Good instructions yield good results
A close working relationship between solicitor and expert will benefit both sides, explains Sandy Mackay
So you need an expert. Where do you start? The first thing that often happens is that the fee earner with conduct of the case delegates the task to a junior lawyer. This is fine, so long as they have the information any expert will need to determine if they are appropriate for the case or should recommend someone else.
This includes an outline of what the case is about, the number of issues in dispute, the size of the claim, the timetable, and the nature of the parties. Some experts will be reluctant to work for private individuals because of the risk of not getting paid, for example.Then you have to actually find the right person. Some firms have their own databases, while organisations such as the Expert Witness Institute are reputable sources.
Using a competent expert will bring benefits to the solicitor, such as help in drafting the letter of claim, making it and the case as a whole more precise and cost effective; otherwise you tend to see claimant solicitors making general claims that they end up having to walk back from later in the proceedings.
Good experts often help pay for themselves with the value they bring to the case, but you don’t know that before you instruct them and have to agree their fee. In truth, most experts are not very negotiable on price – remember that experienced experts are in short supply – and do be wary of those that cut the cost by having someone less experienced do the legwork.

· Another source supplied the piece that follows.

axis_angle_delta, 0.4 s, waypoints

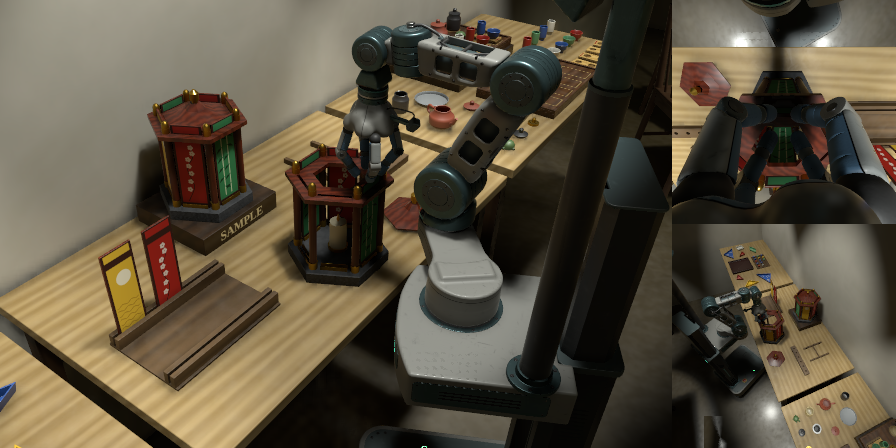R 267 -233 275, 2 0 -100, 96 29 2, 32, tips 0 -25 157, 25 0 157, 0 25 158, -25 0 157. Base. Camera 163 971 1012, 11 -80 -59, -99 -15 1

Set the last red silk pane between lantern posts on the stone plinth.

Note that ‘no win, no fee’ agreements are banned for experts and while you can delay payment until the end of the case, the sensible expert will build this cost of financing into their fee. Insurers are expected to pay monthly in arrears, while individuals may be asked for some payment up front and to top it up periodically to ensure the expert is never in the red.
Sadly, legal aid rates are such that few experts will work on these cases, but the Legal Aid Agency can pay a higher rate if the solicitor makes the case for it.
Quality of instruction
The quality of instruction is key to the successful engagement of an expert – there is a direct correlation between the quality of instruction and the quality of what an expert can provide. There is a tendency for lawyers to sift through the file for the information they think the expert needs, only to omit crucial documents. Send too much rather than too little.
Solicitors also often delay instructing experts because they are wary of incurring the cost, but there are real benefits to getting us in early. In particular, if the case has not yet reached court, I would strongly recommend seeking an initial opinion – rather than the full, CPR-compliant report – in which the expert can provide an assessment of the merits for better or worse. I recall one case that went from an initial damages estimate of £40,000 to £1.4m after I realised that the complaint was just the tip of the iceberg.
There are some who will refuse to act as a single joint expert – I consider it the most difficult and least satisfactory type of expert work – but where the case cannot afford two experts, there is little choice. Ideally, the parties agree the instructions before the expert starts work, but this rarely happens. Instead, the expert usually ends up with at least one party, and sometimes both, becoming irate with the opinion given. You need to let the expert do their job based on the best possible information.
A more positive development has been the introduction of concurrent expert evidence – known colloquially as ‘hot-tubbing’ – with the 2013 Jackson reforms. This sees all the experts appearing together in court. Typically, with questioning led by the judge, the claimant’s expert starts and the other experts make comments. Though it is only now taking hold in the civil courts, we have found this an excellent way to give evidence. It is pleasing to see that the Civil Procedure Rule Committee is taking steps to encourage its use.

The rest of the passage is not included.